Меня давно, с осени 1939 года, волновала сложная проблема, связанная с заключением договора о дружбе, ненападении и взаимопомощи между СССР и Германией. Предательская сущность этого пакта, отход от основных принципов мирной политики были, пожалуй, ясны мне с самого начала. Последовавшие вслед за пактом четвертый раздел Польши, позорная война с Финляндией, захват Литвы, Латвии, Эстонии и Бессарабии означали откровенный переход к политике колониальных захватов. Однако, несмотря на то, что во мне боролись противоречивые чувства возмущения и патриотической гордости, говорить об этом с кем-либо, кроме самых близких друзей, было равносильно прямому самоубийству.
Но был у этой проблемы один аспект, который — после Сталинграда, после Курской дуги — казался мне вполне безопасным: пораженческая позиция коммунистических партий Франции и Англии, занятая ими с первых же дней второй мировой войны.
Я учился в то время в Высшей специальной школе Генерального штаба Красной армии. Любопытным отличием этой строго засекреченной академии, готовившей кадры для советской разведки, было то, что в академической библиотеке получались и были вполне доступны все основные газеты и журналы западного мира — английские, французские, американские и, конечно же, «союзнические» — немецкие.
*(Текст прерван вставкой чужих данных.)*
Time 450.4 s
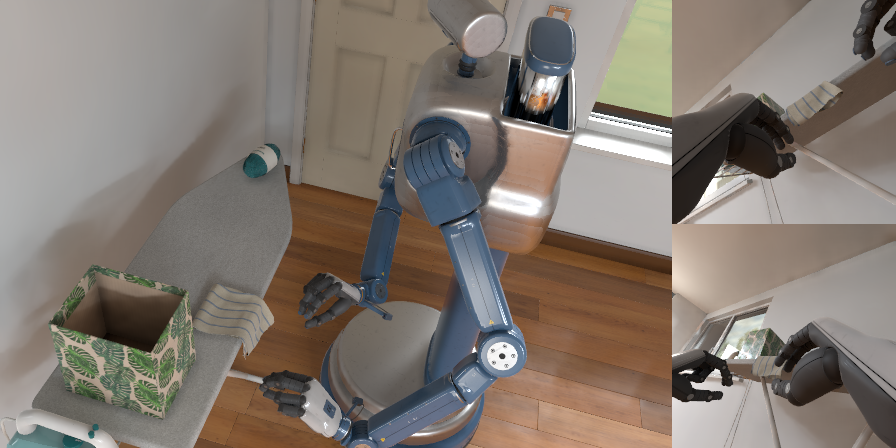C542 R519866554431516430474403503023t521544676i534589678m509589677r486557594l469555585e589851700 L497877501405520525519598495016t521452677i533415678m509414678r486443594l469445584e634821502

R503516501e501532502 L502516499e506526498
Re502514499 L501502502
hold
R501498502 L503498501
Я до сих пор помню потрясение, испытанное мною, когда в результате чтения этих газет мне стало ясно, что руководство французской компартии уже
после
поражения Франции вплоть до июня 1941 года призывало французов брататься с немецкими оккупантами и требовало включения своих представителей в коллаборационистское правительство маршала Петена. Вот этой темы я и решил осторожно коснуться в своем «содокладе».Выбрав время, я раза два или три навестил библиотеку передвижного Дома Красной армии и на листке бумаги (он сохранился у меня до сих пор) набросал три пункта, вряд ли прочно связанных друг с другом.